Similarly, the palyno-morphological characteristics of two species of genus Echinochloa were reported with polar and equatorial diameters varying from 27.35 µm and 30.05 µm (Echinochloa crus-galli) to 29.65 µm and 30.35 µm (Echinochloa colona). Urochloa and Cymbopogon were represented with a single species each. There were considerable variations observed in the P/E ratio of Urochloa ramosa (0.94) and Cymbopogon jwarancusa (0.99). The average equatorial and polar diameters (29.60–27.85 µm) were reported in Urochloa ramosa (31.50 µm), and 31.20 µm in Cymbopogon jwarancusa.
The highly salt-tolerant grass species belongs to the genera Calamagrostis and Dactyloctenium. The same polar diameter (27.85 µm) was reported in Calamagrostis pseudophragmites and Dactyloctenium aegyptium. The P/E ratios of Calamagrostis pseudophragmites and Dactyloctenium aegyptium were 1.03 and 0.97, respectively. The lack of statistical differences between studied taxa for many variables also demonstrates the homogeneous nature of this family.

2.2. Pollen Aperture

Aperture is one of the important features in pollen identification of closely related taxa [49]. The pollen apertures are reported, from monoporate to diporate, in the three studied species of the genus Cenchrus. All of the three species, Cenchrus biflorus, Cenchrus ciliaris, and Cenchrus pennisetiformis, have visible annulus. In Cenchrus pennisetiformis, 10 diporate grains were observed as a proportion of the total number of 25 grains studied. The pore length and width ranges from 1.76 µm to 1.66 µm in Cenchrus pennisetiformis to 1.99 µm to 1.82 µm in Cenchrus ciliaris. Monoporate pollen grains without operculum was observed in three species of the genus Saccharum. The species Saccharum griffithii, Saccharum ravennae, and Saccharum spontaneum have clear annulus. The pore width and length vary from Saccharum griffithii (1.96 µm and 1.94 µm) to Saccharum spontaneum (1.76 µm and 1.78 µm). Similarly, monoporate pollen grains were reported in Echinochloa colona and Echinochloa crus-galli. A large size aperture was reported in Echinochloa colona with a length of 1.96 µm and width of 1.86 µm. The aperture with annulus and opercula was observed in Echinochloa colona, while no opercula have been observed in Echinochloa crus-galli. Pollen grains of Cymbopogon jwarancusa with visible annulus and operculum was also observed (Figure 3). The difference in the pore length of Urochloa ramosa (1.90 µm) and Cymbopogon jwarancusa (1.80 µm) has been noticed. Similarly, in Calamagrostis pseudophragmites and Dactyloctenium aegyptium monoporate pollen grains were reported with a slight variation in aperture size.

2.3. Exine Ornamentation

Regarding the exine ornamentation, a similar variation was observed in such halophytic species.
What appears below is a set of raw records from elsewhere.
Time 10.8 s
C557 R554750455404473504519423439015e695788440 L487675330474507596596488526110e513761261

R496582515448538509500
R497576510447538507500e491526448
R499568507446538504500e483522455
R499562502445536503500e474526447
The exine ornamentation in three species of the genus Cenchrus with microechinate-areolate pollen was presented (Figure 2 and Figure 3). Exine thickness varies among the Saccharum spp, from 0.84 µm (Saccharum griffithii) to 0.92 µm (Saccharum ravennae). Microechinate-areolate exine sculpturing was seen in Saccharum spontaneum, Saccharum griffithii, and Saccharum ravennae (Figure 5). In both Echinochloa species, microechinate-areolate exine ornamentation was observed with maximum exine thickness (1.04 µm) in Echinochloa colona (Figure 4). Among the other examined salt-tolerant grasses, the maximum exine thickness was found in Dactyloctenium aegyptium (1.06 µm), while the minimum was found in Cymbopogon jwarancusa (0.64 µm) with microechinate exine ornamentation.

2.4. Pollen Viability

The viability of pollen grains is an important characteristic which provides information about the pollen incompatibility and fertility. The pollen viability plays a significant role in plants’ diversity and their distribution in various habitats. In this study, the highest and lowest pollen viability percentages confirm their stability in the Salt Range of Northern Punjab, Pakistan. The maximum pollen viability (91.58%) and minimum pollen non-viability (8.41%) was observed in Saccharum spontaneum and Dactyloctenium aegyptium, while the maximum pollen non-viability (21.12% and 19.85%) and minimum pollen viability (78.87% and 80.14%) was found in Echinochloa crus-galli and Cenchrus pennisetiformis among the studied salt-tolerant grasses (Table 2).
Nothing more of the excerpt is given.